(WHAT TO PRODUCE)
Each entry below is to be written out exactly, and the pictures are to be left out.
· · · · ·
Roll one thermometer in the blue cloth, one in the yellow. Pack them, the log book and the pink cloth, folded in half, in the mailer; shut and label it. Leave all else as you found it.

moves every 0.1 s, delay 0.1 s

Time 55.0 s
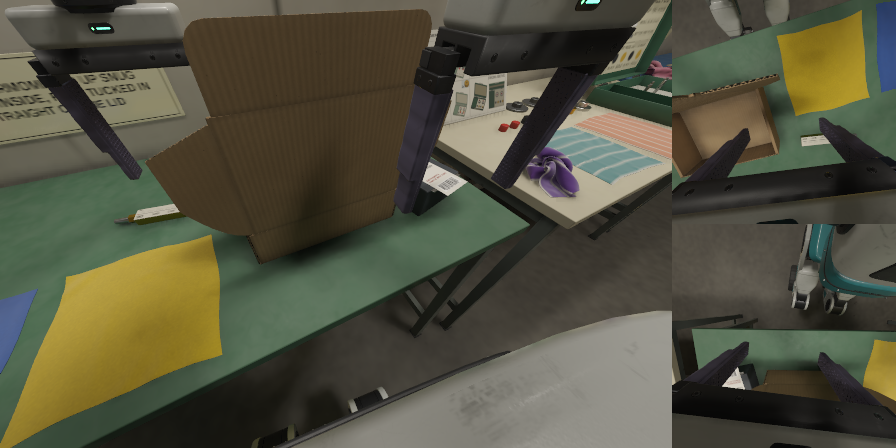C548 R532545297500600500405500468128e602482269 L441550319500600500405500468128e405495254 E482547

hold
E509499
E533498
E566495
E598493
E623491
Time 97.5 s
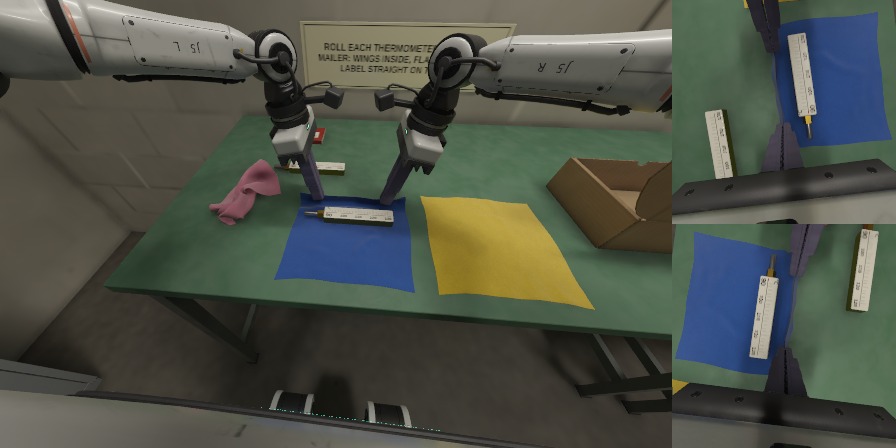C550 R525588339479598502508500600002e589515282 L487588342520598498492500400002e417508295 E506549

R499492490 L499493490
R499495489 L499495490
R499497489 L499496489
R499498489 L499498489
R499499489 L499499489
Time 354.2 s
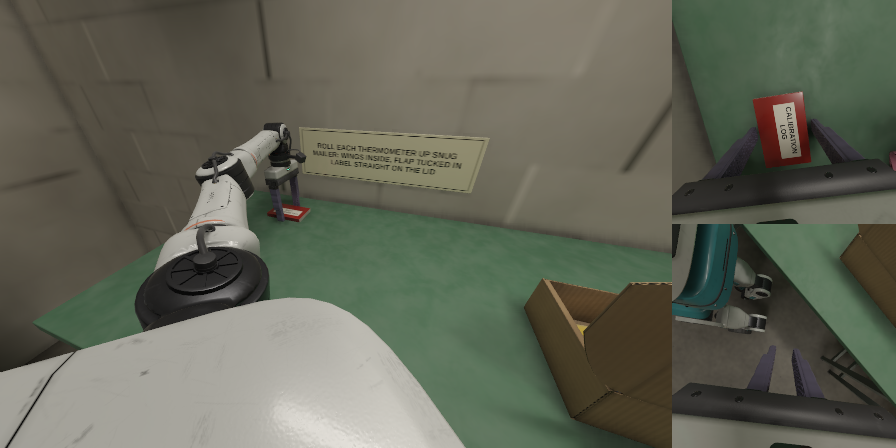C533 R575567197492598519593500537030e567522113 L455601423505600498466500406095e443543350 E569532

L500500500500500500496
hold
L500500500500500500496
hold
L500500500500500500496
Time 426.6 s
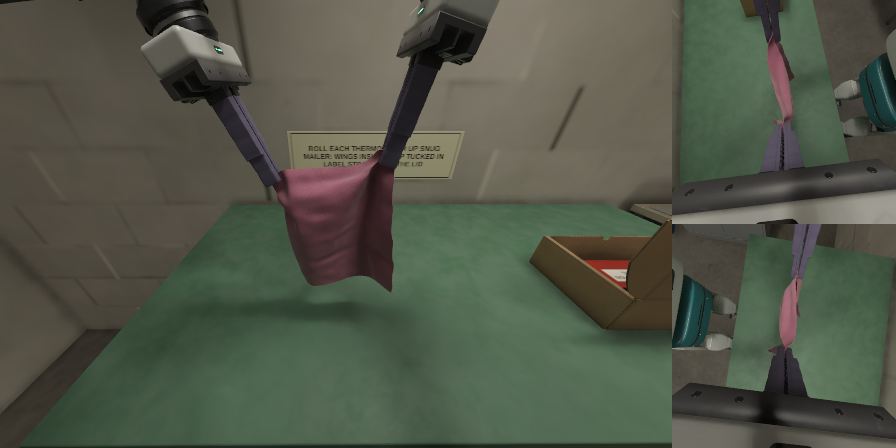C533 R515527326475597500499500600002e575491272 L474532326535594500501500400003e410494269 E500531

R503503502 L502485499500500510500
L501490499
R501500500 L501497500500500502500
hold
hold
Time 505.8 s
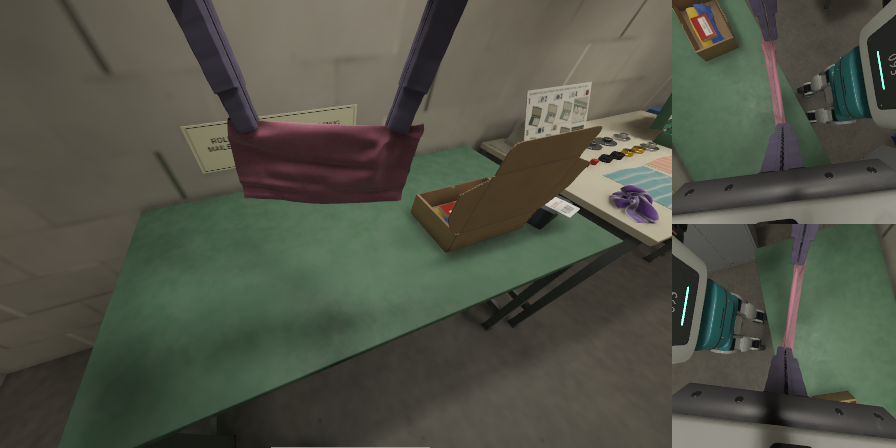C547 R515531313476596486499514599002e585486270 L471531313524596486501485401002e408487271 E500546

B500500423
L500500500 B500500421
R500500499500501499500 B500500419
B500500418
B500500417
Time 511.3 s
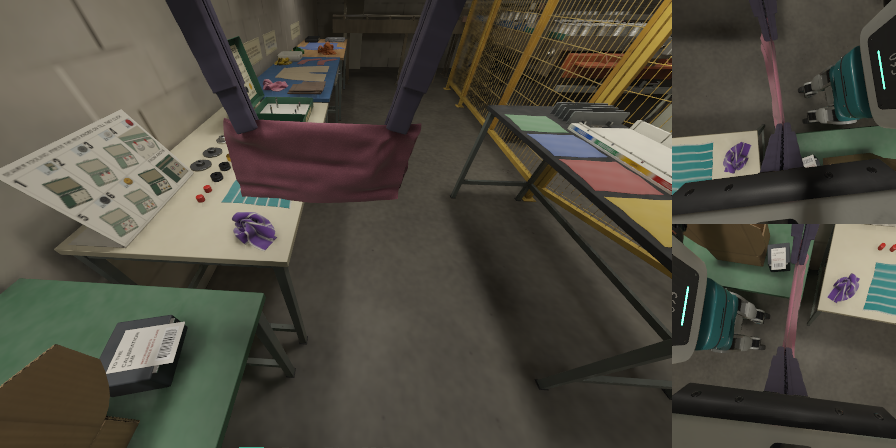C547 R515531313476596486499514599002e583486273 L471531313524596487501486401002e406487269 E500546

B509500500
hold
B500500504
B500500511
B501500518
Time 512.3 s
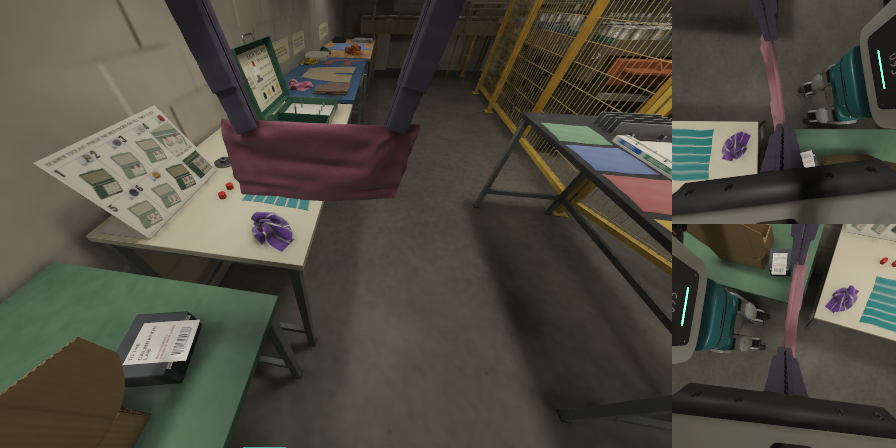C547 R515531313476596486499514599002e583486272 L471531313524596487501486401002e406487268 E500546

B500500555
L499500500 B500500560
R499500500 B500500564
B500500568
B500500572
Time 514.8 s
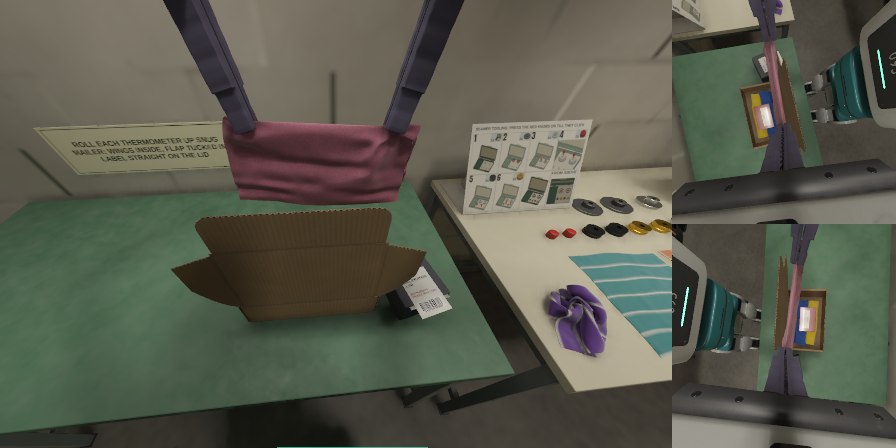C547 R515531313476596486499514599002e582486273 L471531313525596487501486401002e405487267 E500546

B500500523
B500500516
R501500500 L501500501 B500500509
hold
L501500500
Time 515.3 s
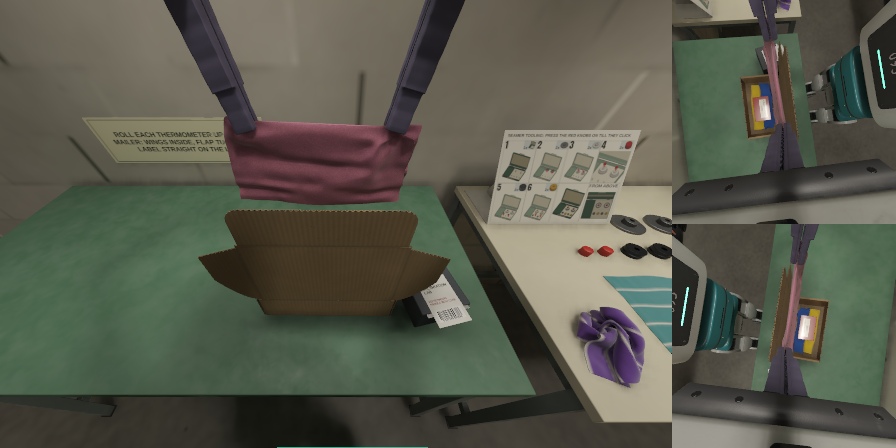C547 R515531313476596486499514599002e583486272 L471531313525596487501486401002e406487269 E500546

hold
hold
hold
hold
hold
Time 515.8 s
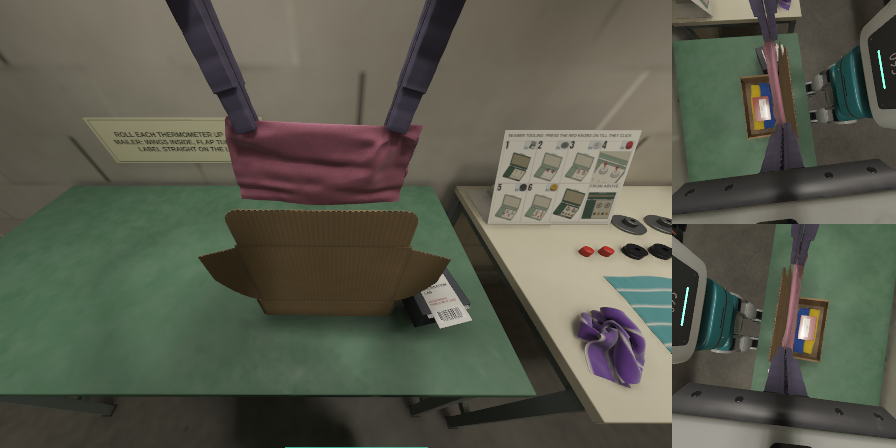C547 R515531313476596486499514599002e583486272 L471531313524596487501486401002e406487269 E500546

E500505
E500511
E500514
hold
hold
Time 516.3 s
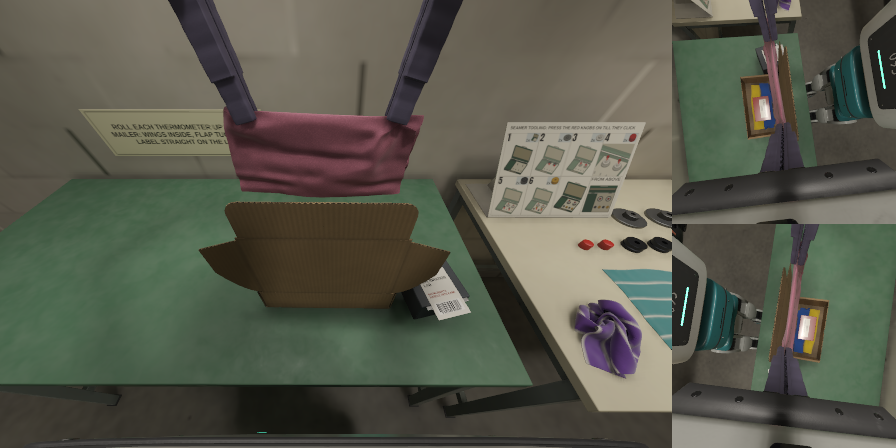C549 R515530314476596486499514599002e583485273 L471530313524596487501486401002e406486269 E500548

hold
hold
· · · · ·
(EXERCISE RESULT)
Roll one thermometer in the blue cloth, one in the yellow. Pack them, the log book and the pink cloth, folded in half, in the mailer; shut and label it. Leave all else as you found it.

moves every 0.1 s, delay 0.1 s

Time 55.0 s
C548 R532545297500600500405500468128e602482269 L441550319500600500405500468128e405495254 E482547

hold
E509499
E533498
E566495
E598493
E623491
Time 97.5 s
C550 R525588339479598502508500600002e589515282 L487588342520598498492500400002e417508295 E506549

R499492490 L499493490
R499495489 L499495490
R499497489 L499496489
R499498489 L499498489
R499499489 L499499489
Time 354.2 s
C533 R575567197492598519593500537030e567522113 L455601423505600498466500406095e443543350 E569532

L500500500500500500496
hold
L500500500500500500496
hold
L500500500500500500496
Time 426.6 s
C533 R515527326475597500499500600002e575491272 L474532326535594500501500400003e410494269 E500531

R503503502 L502485499500500510500
L501490499
R501500500 L501497500500500502500
hold
hold
Time 505.8 s
C547 R515531313476596486499514599002e585486270 L471531313524596486501485401002e408487271 E500546

B500500423
L500500500 B500500421
R500500499500501499500 B500500419
B500500418
B500500417
Time 511.3 s
C547 R515531313476596486499514599002e583486273 L471531313524596487501486401002e406487269 E500546

B509500500
hold
B500500504
B500500511
B501500518
Time 512.3 s
C547 R515531313476596486499514599002e583486272 L471531313524596487501486401002e406487268 E500546

B500500555
L499500500 B500500560
R499500500 B500500564
B500500568
B500500572
Time 514.8 s
C547 R515531313476596486499514599002e582486273 L471531313525596487501486401002e405487267 E500546

B500500523
B500500516
R501500500 L501500501 B500500509
hold
L501500500
Time 515.3 s
C547 R515531313476596486499514599002e583486272 L471531313525596487501486401002e406487269 E500546

hold
hold
hold
hold
hold
Time 515.8 s
C547 R515531313476596486499514599002e583486272 L471531313524596487501486401002e406487269 E500546

E500505
E500511
E500514
hold
hold
Time 516.3 s
C549 R515530314476596486499514599002e583485273 L471530313524596487501486401002e406486269 E500548

hold
hold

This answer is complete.